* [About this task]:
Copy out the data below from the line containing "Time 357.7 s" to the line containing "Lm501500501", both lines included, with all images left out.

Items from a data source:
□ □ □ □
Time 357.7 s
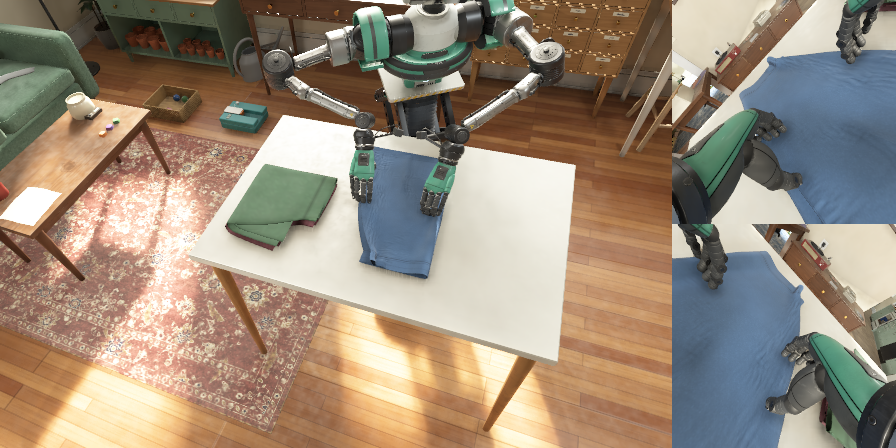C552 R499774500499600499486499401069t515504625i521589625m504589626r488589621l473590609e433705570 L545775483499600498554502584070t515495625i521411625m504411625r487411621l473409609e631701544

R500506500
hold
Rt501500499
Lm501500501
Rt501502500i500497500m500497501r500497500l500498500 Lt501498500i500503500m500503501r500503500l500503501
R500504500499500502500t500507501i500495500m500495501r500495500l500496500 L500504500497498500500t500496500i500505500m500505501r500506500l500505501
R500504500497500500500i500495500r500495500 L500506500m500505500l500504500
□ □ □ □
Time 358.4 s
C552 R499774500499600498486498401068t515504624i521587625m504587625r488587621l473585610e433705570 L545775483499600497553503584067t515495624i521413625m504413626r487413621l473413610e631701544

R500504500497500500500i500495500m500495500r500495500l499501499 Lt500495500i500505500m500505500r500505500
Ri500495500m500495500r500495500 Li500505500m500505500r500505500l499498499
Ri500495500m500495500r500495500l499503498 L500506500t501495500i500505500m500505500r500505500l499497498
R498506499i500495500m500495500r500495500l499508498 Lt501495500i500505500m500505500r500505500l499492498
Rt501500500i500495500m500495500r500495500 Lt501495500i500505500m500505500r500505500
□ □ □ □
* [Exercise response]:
Time 357.7 s
C552 R499774500499600499486499401069t515504625i521589625m504589626r488589621l473590609e433705570 L545775483499600498554502584070t515495625i521411625m504411625r487411621l473409609e631701544

R500506500
hold
Rt501500499
Lm501500501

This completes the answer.